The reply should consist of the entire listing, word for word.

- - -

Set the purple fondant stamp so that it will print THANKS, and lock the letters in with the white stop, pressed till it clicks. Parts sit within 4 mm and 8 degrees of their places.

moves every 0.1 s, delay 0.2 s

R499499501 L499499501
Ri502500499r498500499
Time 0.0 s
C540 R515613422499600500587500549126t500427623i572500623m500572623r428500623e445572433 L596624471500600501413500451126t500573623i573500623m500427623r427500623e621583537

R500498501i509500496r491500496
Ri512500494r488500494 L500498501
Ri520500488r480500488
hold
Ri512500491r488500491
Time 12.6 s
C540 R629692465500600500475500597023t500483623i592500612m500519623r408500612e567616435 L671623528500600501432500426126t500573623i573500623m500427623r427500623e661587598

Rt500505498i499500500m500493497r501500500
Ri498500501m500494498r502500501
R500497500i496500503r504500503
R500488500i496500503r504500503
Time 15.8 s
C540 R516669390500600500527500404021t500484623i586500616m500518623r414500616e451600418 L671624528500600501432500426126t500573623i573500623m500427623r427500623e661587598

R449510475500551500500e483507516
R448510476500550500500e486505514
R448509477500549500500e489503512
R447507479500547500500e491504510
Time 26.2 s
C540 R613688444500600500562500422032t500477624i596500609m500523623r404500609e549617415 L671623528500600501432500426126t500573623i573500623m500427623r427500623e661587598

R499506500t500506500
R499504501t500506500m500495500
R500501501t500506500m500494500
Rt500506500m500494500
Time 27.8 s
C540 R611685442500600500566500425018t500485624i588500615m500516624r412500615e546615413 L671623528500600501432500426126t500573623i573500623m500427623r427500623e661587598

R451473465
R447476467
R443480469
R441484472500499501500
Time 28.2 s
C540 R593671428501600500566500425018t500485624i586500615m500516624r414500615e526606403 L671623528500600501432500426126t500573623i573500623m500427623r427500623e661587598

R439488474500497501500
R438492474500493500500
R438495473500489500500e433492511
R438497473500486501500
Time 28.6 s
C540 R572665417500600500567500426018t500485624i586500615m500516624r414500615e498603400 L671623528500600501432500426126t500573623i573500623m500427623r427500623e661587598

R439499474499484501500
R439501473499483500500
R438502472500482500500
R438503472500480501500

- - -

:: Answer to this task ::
Set the purple fondant stamp so that it will print THANKS, and lock the letters in with the white stop, pressed till it clicks. Parts sit within 4 mm and 8 degrees of their places.

moves every 0.1 s, delay 0.2 s

R499499501 L499499501
Ri502500499r498500499
Time 0.0 s
C540 R515613422499600500587500549126t500427623i572500623m500572623r428500623e445572433 L596624471500600501413500451126t500573623i573500623m500427623r427500623e621583537

R500498501i509500496r491500496
Ri512500494r488500494 L500498501
Ri520500488r480500488
hold
Ri512500491r488500491
Time 12.6 s
C540 R629692465500600500475500597023t500483623i592500612m500519623r408500612e567616435 L671623528500600501432500426126t500573623i573500623m500427623r427500623e661587598

Rt500505498i499500500m500493497r501500500
Ri498500501m500494498r502500501
R500497500i496500503r504500503
R500488500i496500503r504500503
Time 15.8 s
C540 R516669390500600500527500404021t500484623i586500616m500518623r414500616e451600418 L671624528500600501432500426126t500573623i573500623m500427623r427500623e661587598

R449510475500551500500e483507516
R448510476500550500500e486505514
R448509477500549500500e489503512
R447507479500547500500e491504510
Time 26.2 s
C540 R613688444500600500562500422032t500477624i596500609m500523623r404500609e549617415 L671623528500600501432500426126t500573623i573500623m500427623r427500623e661587598

R499506500t500506500
R499504501t500506500m500495500
R500501501t500506500m500494500
Rt500506500m500494500
Time 27.8 s
C540 R611685442500600500566500425018t500485624i588500615m500516624r412500615e546615413 L671623528500600501432500426126t500573623i573500623m500427623r427500623e661587598

R451473465
R447476467
R443480469
R441484472500499501500
Time 28.2 s
C540 R593671428501600500566500425018t500485624i586500615m500516624r414500615e526606403 L671623528500600501432500426126t500573623i573500623m500427623r427500623e661587598

R439488474500497501500
R438492474500493500500
R438495473500489500500e433492511
R438497473500486501500
Time 28.6 s
C540 R572665417500600500567500426018t500485624i586500615m500516624r414500615e498603400 L671623528500600501432500426126t500573623i573500623m500427623r427500623e661587598

R439499474499484501500
R439501473499483500500
R438502472500482500500
R438503472500480501500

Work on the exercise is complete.